Background information
- Also known as: Blind Pearly Brown
- Born: Pearly Brown August 15, 1915 Abbeville, Georgia, United States
- Died: June 28, 1986 (aged 70) Plains, Georgia, U.S.
- Genres: Gospel blues
- Occupations: Musician, evangelist
- Years active: 1939–79

= Pearly Brown =

Reverend (or Blind) Pearly Brown (August 18, 1915 – June 28, 1986) was an American singer and guitarist, known primarily as a street performer. He also played harmonica and accordion. Brown's repertoire included gospel blues, blues, country, and spirituals. His bottleneck style of slide guitar inspired Georgia rock and roll musicians. He performed at the Newport Folk Festival, Carnegie Hall, and—as one of the first African American performers—the Grand Ole Opry.

== Biography and legacy ==
He was born in Abbeville, Wilcox County, Georgia, and was blind from birth. While still young, he relocated with his family to Americus, Sumter County, Georgia. A schoolteacher, recognizing his determination to succeed, arranged a place for him at the Georgia Academy for the Blind in Macon, Georgia, where he completed eight years of formal education and learned Braille. After graduating, he was ordained as minister by the Friendship Baptist Church of Americus.

Brown spent the 1930s in Florida and Georgia as a minister, a bean picker, and—by 1939—as a street musician. His early career as a street musician spanned multiple Georgia cities "from Atlanta to Thomasville". He worked with other blind musicians who were the target of police harassment. Brown himself was jailed himself in Macon for singing on the street. For most of his career, Brown lived in a one-story house at 816 Ashby Street in Americus with his first wife, Willie Mae. He relied on the Trailways Bus Station to split is time between home and the larger city of Macon.

Brown's career predated, permeated, and postdated the long civil rights era. He was influenced by earlier musicians such as Blind Willie Johnson, whose recording of the song "If I Had My Way" he plays and listens to in It's a Mean Old World. He referred to spirituals like "I'm on My Way to the Canaan Land" as "slave songs." He reported that he learned these songs from his grandmother who was born into slavery and lived into the twentieth century.

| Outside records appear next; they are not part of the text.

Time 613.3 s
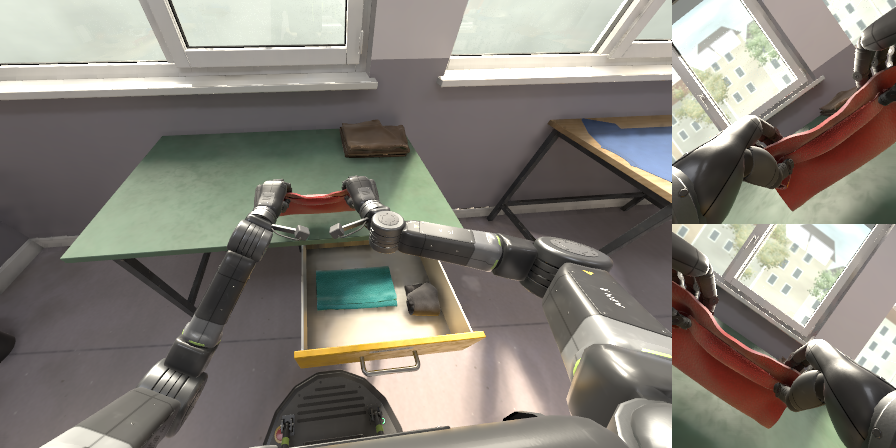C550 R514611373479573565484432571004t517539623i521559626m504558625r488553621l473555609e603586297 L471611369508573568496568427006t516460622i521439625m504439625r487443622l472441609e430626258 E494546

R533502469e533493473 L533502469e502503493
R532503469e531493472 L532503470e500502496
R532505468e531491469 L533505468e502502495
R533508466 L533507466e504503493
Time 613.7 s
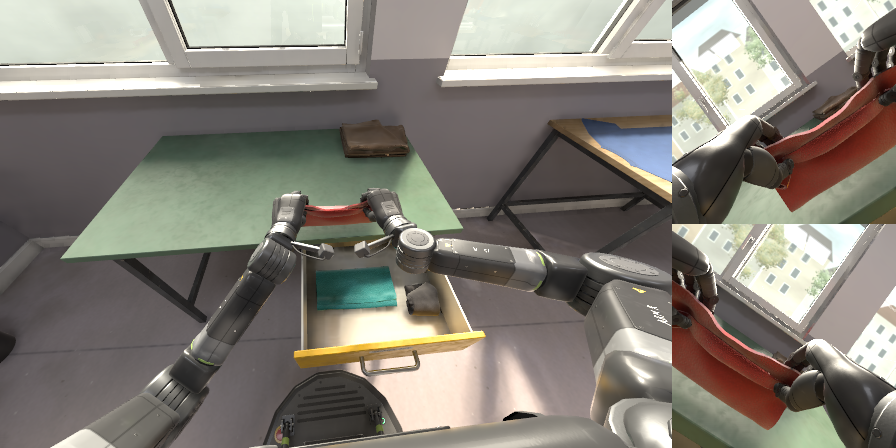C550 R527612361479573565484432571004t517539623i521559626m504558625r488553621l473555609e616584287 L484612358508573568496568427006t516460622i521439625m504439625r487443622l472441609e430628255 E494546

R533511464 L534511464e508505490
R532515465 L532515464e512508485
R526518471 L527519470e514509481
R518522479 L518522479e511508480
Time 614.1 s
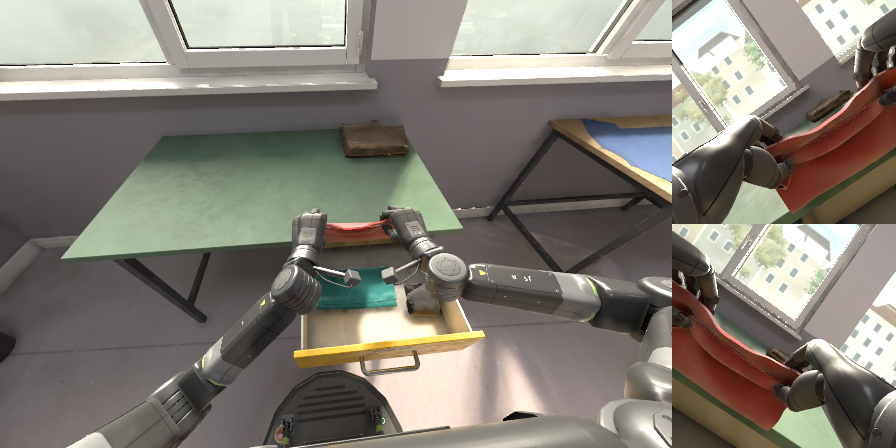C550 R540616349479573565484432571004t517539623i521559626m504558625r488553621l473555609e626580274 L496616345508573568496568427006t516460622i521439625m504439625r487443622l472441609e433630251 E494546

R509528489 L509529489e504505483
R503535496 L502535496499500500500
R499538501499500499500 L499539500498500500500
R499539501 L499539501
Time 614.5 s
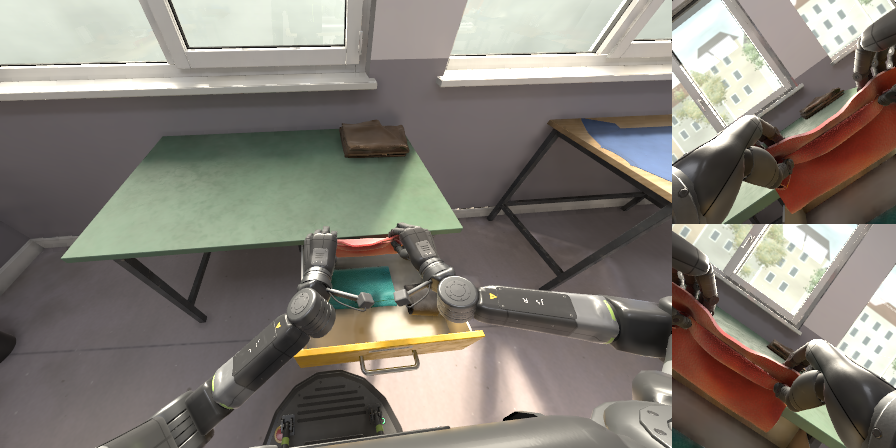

Recalling the physical scars of slavery, Brown recalled, "She had stripes on her as big as my finger." His children were active in the Americus Movement. In 1963, the Browns daughter, Pearl, was one of the African American children arrested for protesting segregation at the Martin Theater. She was imprisoned for weeks at the Leesburg Stockade.

Photographs and videos show him playing both six-string guitar (both conventional acoustic and resonator, often using a bottleneck) and twelve-string guitar. The 1977 documentary It's a Mean Old World captures the style of his street performance: walking slowly along the sidewalk, singing and playing, with a handwritten sign around his neck reading "I am a blind preacher. Please help me, thank you. Rev. Pearly Brown, Americus, GA". There is a collection cup attached to the neck of his guitar. Most passers-by ignore him; but one stops to put something in the cup, and to talk briefly with him.

Brown played at the Newport Folk Festival, accompanied on backing vocals by his wife, Christine; and at the Monterey Jazz Festival. In 1966, he played at Carnegie Hall, where he won a twelve-string guitar for his performance in a competition. In the early 1970s, he presented a regular weekly 15-minute program on the Macon, GA radio station WIBB. He inspired Duane Allman and Dickey Betts (both of the Allman Brothers) with his bottleneck style of slide guitar. The Allman Brothers song, "Everybody's Got a Mountain to Climb," in Where It All Begins (1994) honors Brown.

He ceased performing on the streets in 1979, due to ill health. He died in Plains Nursing Home, Plains, Georgia in 1986, and is buried in Eastview Cemetery in Americus near his home on Ashby Street. The Pearly Brown house is still owned by his descendants.

Steve Leggett, Allmusic reviewer, has called him "Quite possibl[y] the last of the great blues street singers". Charles Farmer said in the liner notes to a 2011 re-release of the 1975 album It's a Mean Old World to Try to Live In, "He played what he called the holy blues with every bit of the rawness of the rural blues and every bit of the energy of the church".

In 2010, Brown was inducted into the Georgia Music Hall of Fame.

== Discography ==
Brown recorded and released two LPs:
- 1961 – Georgia Street Singer
- 1975 – It's a Mean Old World to Try to Live In

Live performances of two of his songs, "Keep Your Lamp Trimmed and Burning" and "What a Time", with his wife Christine singing backing vocals, are included on the 1995 album Gospel at Newport. They may have been recorded in 1966.

In 2002, Arhoolie released the compilation You're Gonna Need That Pure Religion.